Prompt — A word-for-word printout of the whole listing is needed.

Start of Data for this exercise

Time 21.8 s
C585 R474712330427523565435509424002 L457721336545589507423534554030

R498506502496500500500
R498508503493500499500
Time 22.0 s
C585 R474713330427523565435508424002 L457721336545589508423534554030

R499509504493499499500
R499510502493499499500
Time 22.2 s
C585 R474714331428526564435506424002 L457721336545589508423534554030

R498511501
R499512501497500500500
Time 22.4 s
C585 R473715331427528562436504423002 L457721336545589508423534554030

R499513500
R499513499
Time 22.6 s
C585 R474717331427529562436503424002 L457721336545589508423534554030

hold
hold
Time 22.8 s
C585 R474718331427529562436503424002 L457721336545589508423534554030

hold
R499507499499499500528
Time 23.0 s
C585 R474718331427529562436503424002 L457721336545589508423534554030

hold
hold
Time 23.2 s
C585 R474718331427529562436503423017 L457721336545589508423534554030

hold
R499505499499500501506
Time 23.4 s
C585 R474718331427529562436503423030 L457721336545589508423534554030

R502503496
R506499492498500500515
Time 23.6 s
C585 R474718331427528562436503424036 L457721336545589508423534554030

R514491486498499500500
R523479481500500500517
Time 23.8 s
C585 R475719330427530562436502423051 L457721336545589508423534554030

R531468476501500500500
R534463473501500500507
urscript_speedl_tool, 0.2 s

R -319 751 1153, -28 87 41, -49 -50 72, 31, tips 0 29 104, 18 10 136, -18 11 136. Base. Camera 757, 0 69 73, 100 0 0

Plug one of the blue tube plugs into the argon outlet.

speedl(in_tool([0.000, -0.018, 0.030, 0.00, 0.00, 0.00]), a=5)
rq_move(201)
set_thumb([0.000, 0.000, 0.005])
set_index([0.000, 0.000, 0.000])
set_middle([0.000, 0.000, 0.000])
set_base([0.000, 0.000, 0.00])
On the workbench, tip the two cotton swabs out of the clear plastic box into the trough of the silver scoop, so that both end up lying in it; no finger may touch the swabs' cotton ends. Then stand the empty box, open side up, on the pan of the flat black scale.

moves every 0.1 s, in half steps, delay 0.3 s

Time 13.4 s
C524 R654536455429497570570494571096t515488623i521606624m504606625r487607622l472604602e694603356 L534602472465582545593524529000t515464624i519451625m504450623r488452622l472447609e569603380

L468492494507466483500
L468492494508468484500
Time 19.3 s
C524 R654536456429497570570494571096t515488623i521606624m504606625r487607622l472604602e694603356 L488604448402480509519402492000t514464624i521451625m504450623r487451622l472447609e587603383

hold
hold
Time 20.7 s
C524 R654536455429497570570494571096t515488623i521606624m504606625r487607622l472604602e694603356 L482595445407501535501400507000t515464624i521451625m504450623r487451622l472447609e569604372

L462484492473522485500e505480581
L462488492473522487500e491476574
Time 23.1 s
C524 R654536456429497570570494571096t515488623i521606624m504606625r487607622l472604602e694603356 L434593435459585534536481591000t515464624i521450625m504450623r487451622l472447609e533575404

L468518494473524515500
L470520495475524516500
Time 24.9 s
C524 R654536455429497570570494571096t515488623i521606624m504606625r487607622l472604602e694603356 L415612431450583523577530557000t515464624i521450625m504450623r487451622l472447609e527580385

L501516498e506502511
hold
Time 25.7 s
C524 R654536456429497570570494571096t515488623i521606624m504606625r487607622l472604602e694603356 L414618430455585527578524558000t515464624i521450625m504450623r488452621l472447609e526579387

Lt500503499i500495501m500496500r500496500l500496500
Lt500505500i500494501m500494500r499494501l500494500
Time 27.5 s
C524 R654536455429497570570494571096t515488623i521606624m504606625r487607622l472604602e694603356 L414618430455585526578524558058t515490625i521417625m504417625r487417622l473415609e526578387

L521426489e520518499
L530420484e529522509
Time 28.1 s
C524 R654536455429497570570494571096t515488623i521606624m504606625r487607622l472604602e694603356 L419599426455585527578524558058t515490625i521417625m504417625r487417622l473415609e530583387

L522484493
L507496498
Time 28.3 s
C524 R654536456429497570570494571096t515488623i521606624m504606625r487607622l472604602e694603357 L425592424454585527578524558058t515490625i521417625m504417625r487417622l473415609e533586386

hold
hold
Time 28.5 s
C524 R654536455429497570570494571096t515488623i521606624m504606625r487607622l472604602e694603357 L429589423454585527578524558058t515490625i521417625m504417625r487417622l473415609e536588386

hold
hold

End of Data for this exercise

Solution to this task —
Time 21.8 s
C585 R474712330427523565435509424002 L457721336545589507423534554030

R498506502496500500500
R498508503493500499500
Time 22.0 s
C585 R474713330427523565435508424002 L457721336545589508423534554030

R499509504493499499500
R499510502493499499500
Time 22.2 s
C585 R474714331428526564435506424002 L457721336545589508423534554030

R498511501
R499512501497500500500
Time 22.4 s
C585 R473715331427528562436504423002 L457721336545589508423534554030

R499513500
R499513499
Time 22.6 s
C585 R474717331427529562436503424002 L457721336545589508423534554030

hold
hold
Time 22.8 s
C585 R474718331427529562436503424002 L457721336545589508423534554030

hold
R499507499499499500528
Time 23.0 s
C585 R474718331427529562436503424002 L457721336545589508423534554030

hold
hold
Time 23.2 s
C585 R474718331427529562436503423017 L457721336545589508423534554030

hold
R499505499499500501506
Time 23.4 s
C585 R474718331427529562436503423030 L457721336545589508423534554030

R502503496
R506499492498500500515
Time 23.6 s
C585 R474718331427528562436503424036 L457721336545589508423534554030

R514491486498499500500
R523479481500500500517
Time 23.8 s
C585 R475719330427530562436502423051 L457721336545589508423534554030

R531468476501500500500
R534463473501500500507
urscript_speedl_tool, 0.2 s

R -319 751 1153, -28 87 41, -49 -50 72, 31, tips 0 29 104, 18 10 136, -18 11 136. Base. Camera 757, 0 69 73, 100 0 0

Plug one of the blue tube plugs into the argon outlet.

speedl(in_tool([0.000, -0.018, 0.030, 0.00, 0.00, 0.00]), a=5)
rq_move(201)
set_thumb([0.000, 0.000, 0.005])
set_index([0.000, 0.000, 0.000])
set_middle([0.000, 0.000, 0.000])
set_base([0.000, 0.000, 0.00])
On the workbench, tip the two cotton swabs out of the clear plastic box into the trough of the silver scoop, so that both end up lying in it; no finger may touch the swabs' cotton ends. Then stand the empty box, open side up, on the pan of the flat black scale.

moves every 0.1 s, in half steps, delay 0.3 s

Time 13.4 s
C524 R654536455429497570570494571096t515488623i521606624m504606625r487607622l472604602e694603356 L534602472465582545593524529000t515464624i519451625m504450623r488452622l472447609e569603380

L468492494507466483500
L468492494508468484500
Time 19.3 s
C524 R654536456429497570570494571096t515488623i521606624m504606625r487607622l472604602e694603356 L488604448402480509519402492000t514464624i521451625m504450623r487451622l472447609e587603383

hold
hold
Time 20.7 s
C524 R654536455429497570570494571096t515488623i521606624m504606625r487607622l472604602e694603356 L482595445407501535501400507000t515464624i521451625m504450623r487451622l472447609e569604372

L462484492473522485500e505480581
L462488492473522487500e491476574
Time 23.1 s
C524 R654536456429497570570494571096t515488623i521606624m504606625r487607622l472604602e694603356 L434593435459585534536481591000t515464624i521450625m504450623r487451622l472447609e533575404

L468518494473524515500
L470520495475524516500
Time 24.9 s
C524 R654536455429497570570494571096t515488623i521606624m504606625r487607622l472604602e694603356 L415612431450583523577530557000t515464624i521450625m504450623r487451622l472447609e527580385

L501516498e506502511
hold
Time 25.7 s
C524 R654536456429497570570494571096t515488623i521606624m504606625r487607622l472604602e694603356 L414618430455585527578524558000t515464624i521450625m504450623r488452621l472447609e526579387

Lt500503499i500495501m500496500r500496500l500496500
Lt500505500i500494501m500494500r499494501l500494500
Time 27.5 s
C524 R654536455429497570570494571096t515488623i521606624m504606625r487607622l472604602e694603356 L414618430455585526578524558058t515490625i521417625m504417625r487417622l473415609e526578387

L521426489e520518499
L530420484e529522509
Time 28.1 s
C524 R654536455429497570570494571096t515488623i521606624m504606625r487607622l472604602e694603356 L419599426455585527578524558058t515490625i521417625m504417625r487417622l473415609e530583387

L522484493
L507496498
Time 28.3 s
C524 R654536456429497570570494571096t515488623i521606624m504606625r487607622l472604602e694603357 L425592424454585527578524558058t515490625i521417625m504417625r487417622l473415609e533586386

hold
hold
Time 28.5 s
C524 R654536455429497570570494571096t515488623i521606624m504606625r487607622l472604602e694603357 L429589423454585527578524558058t515490625i521417625m504417625r487417622l473415609e536588386

hold
hold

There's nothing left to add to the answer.